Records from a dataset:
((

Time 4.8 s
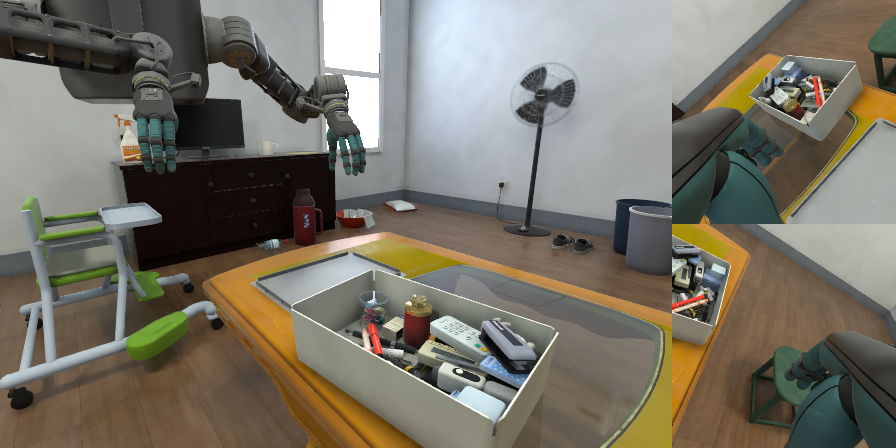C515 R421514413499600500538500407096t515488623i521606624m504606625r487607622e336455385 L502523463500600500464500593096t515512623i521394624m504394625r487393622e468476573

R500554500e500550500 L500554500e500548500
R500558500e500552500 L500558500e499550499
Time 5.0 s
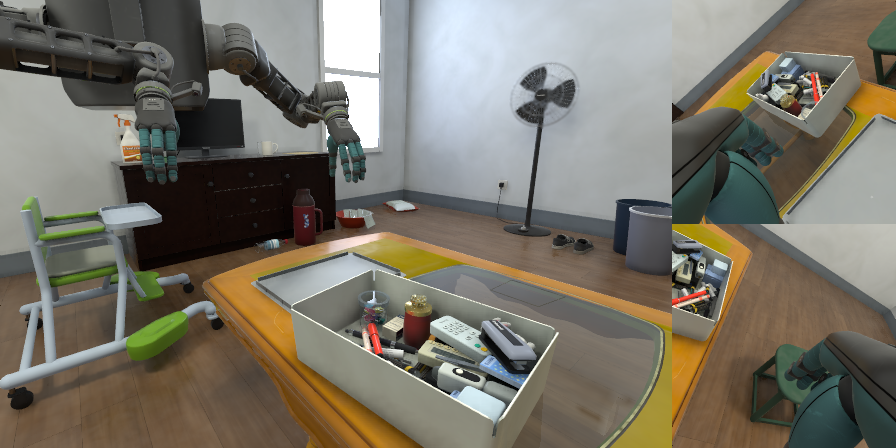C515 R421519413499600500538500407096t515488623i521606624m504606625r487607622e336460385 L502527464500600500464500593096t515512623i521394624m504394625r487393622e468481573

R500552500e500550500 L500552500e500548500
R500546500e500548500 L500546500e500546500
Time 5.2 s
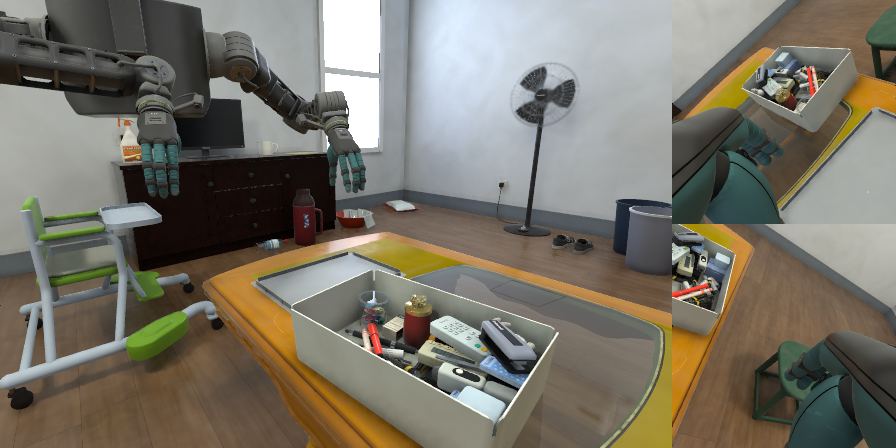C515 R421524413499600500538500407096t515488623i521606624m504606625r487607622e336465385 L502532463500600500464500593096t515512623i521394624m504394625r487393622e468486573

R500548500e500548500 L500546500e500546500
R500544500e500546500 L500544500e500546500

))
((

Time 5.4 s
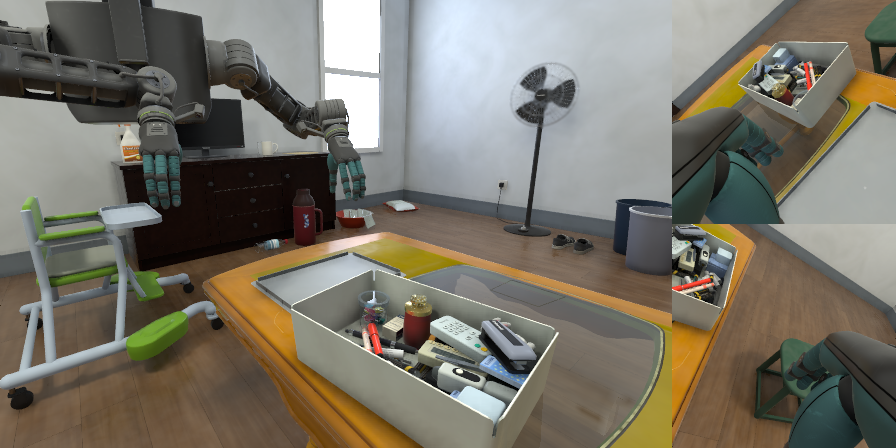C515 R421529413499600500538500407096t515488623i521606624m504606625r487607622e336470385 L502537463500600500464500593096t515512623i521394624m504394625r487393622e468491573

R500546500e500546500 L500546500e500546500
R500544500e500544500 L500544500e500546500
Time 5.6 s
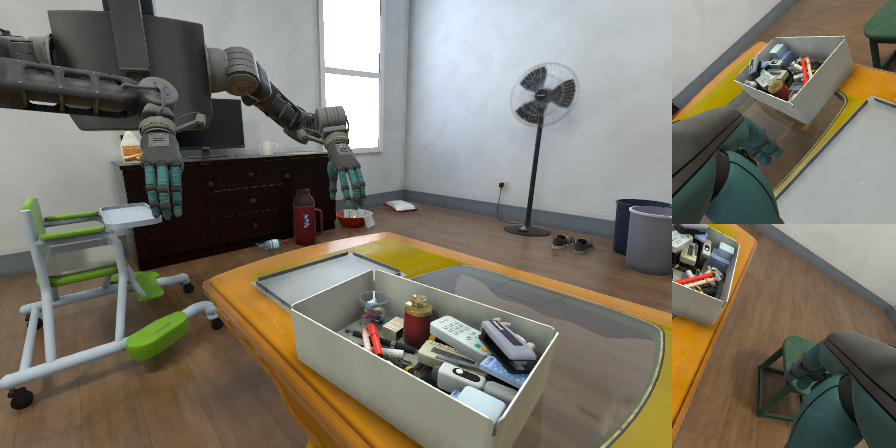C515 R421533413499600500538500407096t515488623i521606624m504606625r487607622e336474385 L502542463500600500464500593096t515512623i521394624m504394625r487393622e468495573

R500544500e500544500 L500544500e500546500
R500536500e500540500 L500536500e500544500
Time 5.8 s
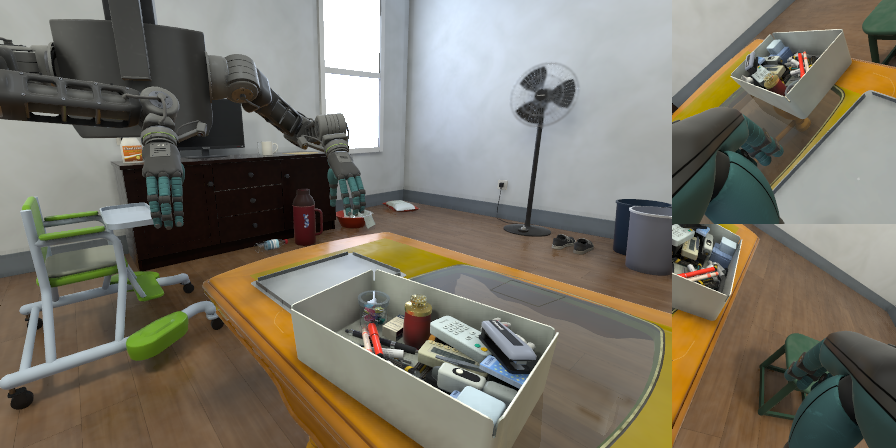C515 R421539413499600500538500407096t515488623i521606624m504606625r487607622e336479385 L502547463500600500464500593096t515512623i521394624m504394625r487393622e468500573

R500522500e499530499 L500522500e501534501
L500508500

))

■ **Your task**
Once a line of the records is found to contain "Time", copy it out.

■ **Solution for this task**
Time 4.8 s
Time 5.0 s
Time 5.2 s
Time 5.4 s
Time 5.6 s
Time 5.8 s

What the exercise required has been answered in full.